Finnie joined the lab in July 2023. He previously worked at the lab as an undergraduate and graduate student, getting his master’s degree under Morris. He started as a dishwasher.
“The characters at the lab really were unique in their approach to research, and helped me develop my approach I have now, which I think is somewhat unique as well,” Finnie told the Capital Press in 2023.
Morris’s biggest lesson to Finnie was curiosity, and a willingness to look at things differently, he said at the time.
“That’s something I didn’t fully appreciate until I started working with other scientists that had more of a traditional view on approaching research,” Finnie said in 2023.
“One great thing about the ARS group is we’re here to do research for our stakeholders, and we’re outside of any regulatory or policy-making capacity,” Finnie said. “(We) just want to stick to our research.”

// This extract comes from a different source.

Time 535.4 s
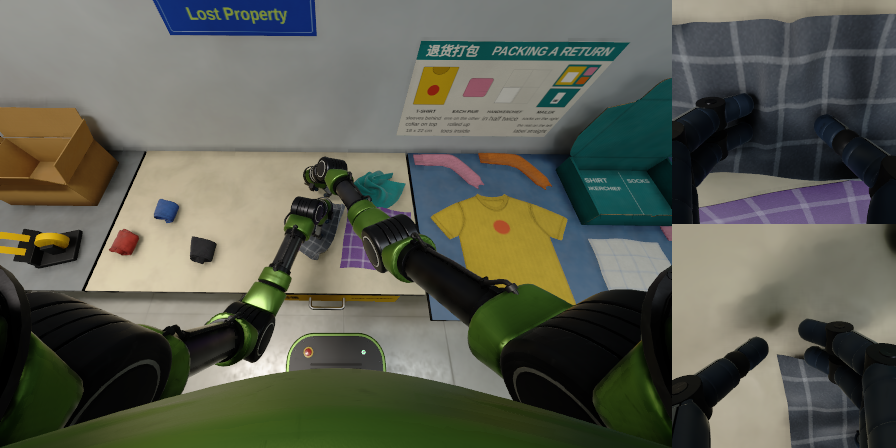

“We are beyond pleased that Sean has been reinstated as director of the WWQL,” Washington Grain Commission executive director Casey Chumrau said.
Upon Finnie’s dismissal, the Idaho, Oregon and Washington commissions and WSU were working together to find a “creative way” to retain Finnie and “the important work he does to advance the PNW wheat quality,” Chumrau said.
“He is a unique talent and dedicated to meeting the needs of stakeholders, which is why we felt so strongly about keeping him,” she said.
“We’re here to support the stakeholders in this region,” Finnie said. “We’re committed to fulfill this noble mission that we have with ARS. ARS is a stakeholder-driven research organization, and that means we are here for them. If there are issues they want us to be working on, let us know and we’ll mobilize our resources to come up with solutions.”